Second, if the warming trajectory — rather than just the global warming level — is important for a particular climate outcome, focus on the subset of CMIP6 models that is most consistent with AR6 assessed-warming projections. We recommend screening out models with a TCR that lies outside the ‘likely’ (66% likelihood range) of 1.4–2.2 °C. The AR6 assessed-warming constraints are correlated with the TCR, so this gives a good approximation to the assessed warming4. This approach allows for an assessment of regional changes over time. Alternatively, using a ‘likely’ 2.5–4 °C ECS screen also reproduces AR6 results well, although at the expense of discarding 60% of the models in the CMIP6 ensemble, compared with 40% in the TCR screened subset.

Third, pick models that are best suited to the task at hand.

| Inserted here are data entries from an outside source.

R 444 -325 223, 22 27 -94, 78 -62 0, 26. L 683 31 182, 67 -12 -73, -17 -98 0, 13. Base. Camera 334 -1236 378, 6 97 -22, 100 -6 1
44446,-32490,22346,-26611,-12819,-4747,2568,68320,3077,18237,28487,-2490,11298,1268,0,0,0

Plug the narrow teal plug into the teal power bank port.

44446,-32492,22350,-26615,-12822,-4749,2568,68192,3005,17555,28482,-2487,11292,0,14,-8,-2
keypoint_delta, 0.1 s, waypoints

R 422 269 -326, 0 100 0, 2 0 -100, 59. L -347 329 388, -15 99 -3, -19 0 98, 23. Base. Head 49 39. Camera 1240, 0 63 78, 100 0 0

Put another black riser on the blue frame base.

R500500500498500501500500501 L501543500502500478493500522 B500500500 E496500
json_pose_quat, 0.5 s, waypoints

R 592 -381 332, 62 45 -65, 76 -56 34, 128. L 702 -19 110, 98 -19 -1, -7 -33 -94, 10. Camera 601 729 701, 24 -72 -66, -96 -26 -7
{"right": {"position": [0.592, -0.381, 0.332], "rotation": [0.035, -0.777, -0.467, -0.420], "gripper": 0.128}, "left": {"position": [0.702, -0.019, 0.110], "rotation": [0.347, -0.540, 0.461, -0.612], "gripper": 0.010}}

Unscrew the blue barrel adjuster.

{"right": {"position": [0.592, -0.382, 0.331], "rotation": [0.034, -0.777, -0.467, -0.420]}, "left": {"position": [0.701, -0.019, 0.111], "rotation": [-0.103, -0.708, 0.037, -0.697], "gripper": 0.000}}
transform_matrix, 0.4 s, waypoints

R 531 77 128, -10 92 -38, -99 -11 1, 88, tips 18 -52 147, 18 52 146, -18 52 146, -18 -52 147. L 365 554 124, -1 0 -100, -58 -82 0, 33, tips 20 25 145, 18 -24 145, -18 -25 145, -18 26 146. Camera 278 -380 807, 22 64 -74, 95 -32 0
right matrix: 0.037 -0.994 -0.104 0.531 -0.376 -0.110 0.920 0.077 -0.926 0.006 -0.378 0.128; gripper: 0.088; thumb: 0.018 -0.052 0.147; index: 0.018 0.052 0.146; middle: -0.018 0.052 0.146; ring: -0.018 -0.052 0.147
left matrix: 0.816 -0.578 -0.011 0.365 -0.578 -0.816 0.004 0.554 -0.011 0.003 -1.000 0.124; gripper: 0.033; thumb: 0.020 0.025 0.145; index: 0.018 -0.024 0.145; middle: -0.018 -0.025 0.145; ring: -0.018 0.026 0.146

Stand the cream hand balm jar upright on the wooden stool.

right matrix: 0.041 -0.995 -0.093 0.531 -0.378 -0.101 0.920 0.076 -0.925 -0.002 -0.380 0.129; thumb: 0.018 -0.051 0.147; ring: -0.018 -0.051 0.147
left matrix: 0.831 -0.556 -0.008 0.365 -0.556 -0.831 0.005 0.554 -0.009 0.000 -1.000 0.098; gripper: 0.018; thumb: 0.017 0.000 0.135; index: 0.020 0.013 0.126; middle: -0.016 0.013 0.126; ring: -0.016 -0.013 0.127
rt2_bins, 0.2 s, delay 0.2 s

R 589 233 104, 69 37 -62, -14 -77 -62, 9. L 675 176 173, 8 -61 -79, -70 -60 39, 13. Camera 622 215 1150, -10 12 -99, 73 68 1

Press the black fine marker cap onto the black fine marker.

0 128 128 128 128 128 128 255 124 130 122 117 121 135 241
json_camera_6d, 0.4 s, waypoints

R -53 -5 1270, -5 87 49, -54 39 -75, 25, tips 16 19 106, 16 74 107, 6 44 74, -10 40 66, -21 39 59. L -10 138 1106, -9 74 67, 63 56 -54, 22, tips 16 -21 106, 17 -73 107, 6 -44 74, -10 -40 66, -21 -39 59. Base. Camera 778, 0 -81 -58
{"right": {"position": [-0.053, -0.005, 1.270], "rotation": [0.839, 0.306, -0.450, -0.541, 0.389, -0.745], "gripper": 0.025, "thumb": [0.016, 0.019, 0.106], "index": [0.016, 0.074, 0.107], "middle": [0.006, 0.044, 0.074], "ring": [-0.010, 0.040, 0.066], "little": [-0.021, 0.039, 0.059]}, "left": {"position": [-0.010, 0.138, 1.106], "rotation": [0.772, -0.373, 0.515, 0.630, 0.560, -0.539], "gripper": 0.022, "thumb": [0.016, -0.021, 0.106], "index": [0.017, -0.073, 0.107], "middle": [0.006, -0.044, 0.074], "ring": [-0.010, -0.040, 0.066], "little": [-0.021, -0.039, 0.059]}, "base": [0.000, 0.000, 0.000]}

The problem is not that high sensitivity models exist, but rather that the preponderance of them in the CMIP6 ensemble biases the mean and uncertainty range upwards. If there is a real need to examine ‘hot tail’ risks — because there is still a more than 5% chance of ECS exceeding 5 °C8 — use a high-sensitivity subset. Ask whether changes in average conditions or extreme events in the region of interest scale with the global mean temperature. In cases in which model spread is not clearly related to the spread in climate sensitivity, alternative metrics might be appropriate.

Using the latest generation of models in a way that is consistent with AR6 requires both an awareness of the problem, and easy-to-use alternatives such as those we highlight here.